Loan waivers continued to be the easiest tool for politicians to win votes at the cost of taxpayers’ money. The Modi government also used the tried and tested tools such as offering minimum support prices to ease the pain of the farmer but nothing has worked so far. Unsurprisingly, cases of farmer suicides continued in 2018.
Banks in distress
Banking sector mess continued to dominate the Indian economy in 2018. At least eleven public sector banks continue to be under the prompt corrective action plan of the RBI on account of their weak financial position.
The NCLT process, framed to speed up the resolution of bankrupt companies, has offered some relief to the banks to recover at least part of the bad loans. But the crisis phase isn’t over for banks yet. About 70 percent of the banking system continues to be dominated by state-run banks. Among them, except a few, the financial position of most banks continue to be weak.
These entities still continue to suffer from the ‘begging bowl syndrome’—the eternal dependence on the government for survival capital. The plight of NPA-ridden banks continued to dominate the woes of the Indian economy in 2018. As of December 2017, total 40 listed banks had gross NPA’s at Rs 8,86,460.30 crore and as of September 2018, this grew to Rs 9,99,031 crore, meaning a jump of Rs 1,12,571 crore this year alone. Logically banks continue to be the victims of bad governance, imprudent lending and a sluggish economy.
What does 2019 hold?
Of course, the picture isn’t over yet. There is a general agreement that 2019 elections will be fought on rural issues and agrarian distress.
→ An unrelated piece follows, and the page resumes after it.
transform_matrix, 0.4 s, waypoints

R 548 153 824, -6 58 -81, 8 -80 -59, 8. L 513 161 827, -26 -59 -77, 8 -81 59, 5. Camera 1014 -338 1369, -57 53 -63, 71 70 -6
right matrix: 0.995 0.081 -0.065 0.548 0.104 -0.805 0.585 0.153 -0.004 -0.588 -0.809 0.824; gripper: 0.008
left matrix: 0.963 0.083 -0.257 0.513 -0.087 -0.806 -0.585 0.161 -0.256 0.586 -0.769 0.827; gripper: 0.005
Ahead of the parliamentary polls next year, and in the backdrop of the ruling party’s defeat in recent state elections, there is a strong likelihood of more voter-appeasing populist policies landing in India’s distant villages.
Loan waivers will certainly top the chart but there could be more surprises. The policy, reform priorities can change dramatically depending on the outcome of the Lok Sabha polls mid next year. What does 2019 hold for us?